Streetcar route F was replaced by trolleybus service on January 20, 1951, and was re-designated as route 30. (The F designation was later reused for the unrelated F Market & Wharves historic streetcar route in 1995.) Wires on Harrison and 5th Streets were installed in 2002 to provide a diversion for construction in the area. Between 2012 and 2019 the line was detoured around 4th Street to allow for construction of the Central Subway.

The route was extended at its outer, northern end by almost 1 mi to Crissy Field on September 19, 2020. The overhead trolley wires were not extended, and the trolleybuses operate over the new section solely using battery power, a feature that is sufficiently powerful in the fleet's newest vehicles that they can do so on a regular basis (over short distances). A new dedicated outer terminal opened on September 6, 2024.

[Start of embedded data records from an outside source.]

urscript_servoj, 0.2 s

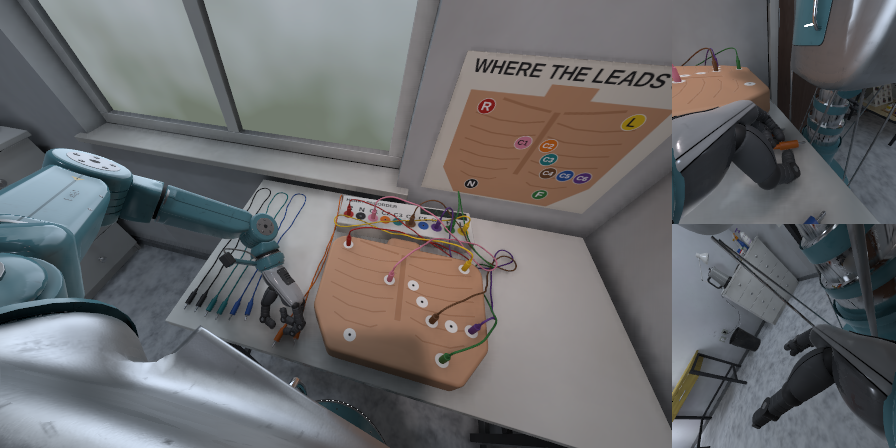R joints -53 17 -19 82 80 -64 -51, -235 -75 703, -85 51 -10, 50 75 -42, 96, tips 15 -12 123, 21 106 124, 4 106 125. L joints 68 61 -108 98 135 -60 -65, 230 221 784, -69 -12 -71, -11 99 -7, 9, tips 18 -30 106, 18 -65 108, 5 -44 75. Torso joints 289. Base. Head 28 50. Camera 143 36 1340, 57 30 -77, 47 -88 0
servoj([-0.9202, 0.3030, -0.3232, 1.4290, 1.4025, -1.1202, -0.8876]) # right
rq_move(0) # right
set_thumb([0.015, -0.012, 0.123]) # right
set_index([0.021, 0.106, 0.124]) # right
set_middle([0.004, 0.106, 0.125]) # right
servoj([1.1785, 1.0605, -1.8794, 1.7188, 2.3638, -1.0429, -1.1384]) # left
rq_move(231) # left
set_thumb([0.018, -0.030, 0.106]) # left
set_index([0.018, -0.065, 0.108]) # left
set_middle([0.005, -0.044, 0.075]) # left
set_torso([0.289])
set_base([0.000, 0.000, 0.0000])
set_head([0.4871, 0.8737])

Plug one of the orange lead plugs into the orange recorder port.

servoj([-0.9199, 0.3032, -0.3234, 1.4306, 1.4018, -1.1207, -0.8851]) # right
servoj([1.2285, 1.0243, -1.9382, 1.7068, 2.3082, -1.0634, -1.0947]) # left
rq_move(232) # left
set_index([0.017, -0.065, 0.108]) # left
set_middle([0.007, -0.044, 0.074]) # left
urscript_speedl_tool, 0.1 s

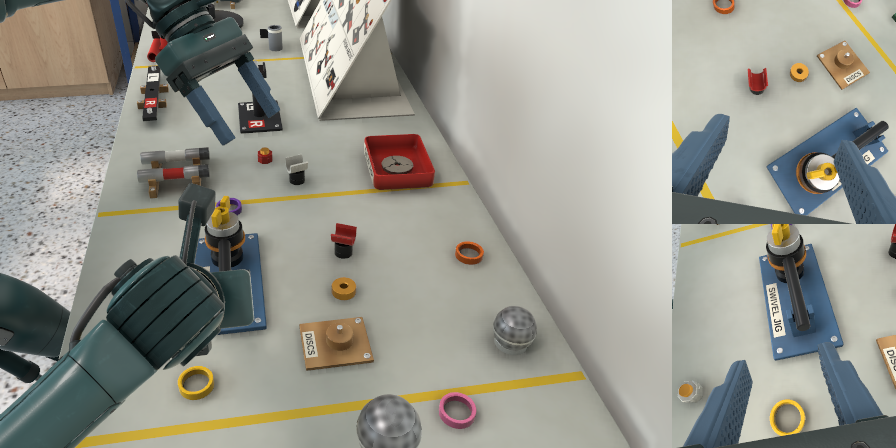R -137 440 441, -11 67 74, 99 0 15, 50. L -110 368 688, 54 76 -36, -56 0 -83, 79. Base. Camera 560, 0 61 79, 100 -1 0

30X service was suspended in 2020 amid the COVID-19 pandemic. Limited service, with two southbound trips only in the morning peak, was restored on February 3, 2025. The SFMTA planned to cut the southern end of the 30S short turn route back to Sutter Street near Union Square on February 1, 2025. The change was delayed to accommodate high ridership from Lunar New Year celebrations, NBA All-Star Weekend events, and a temporary closure of the Central Subway. On March 15, 2025, the 30S was instead truncated to Mission Street with reduced frequency.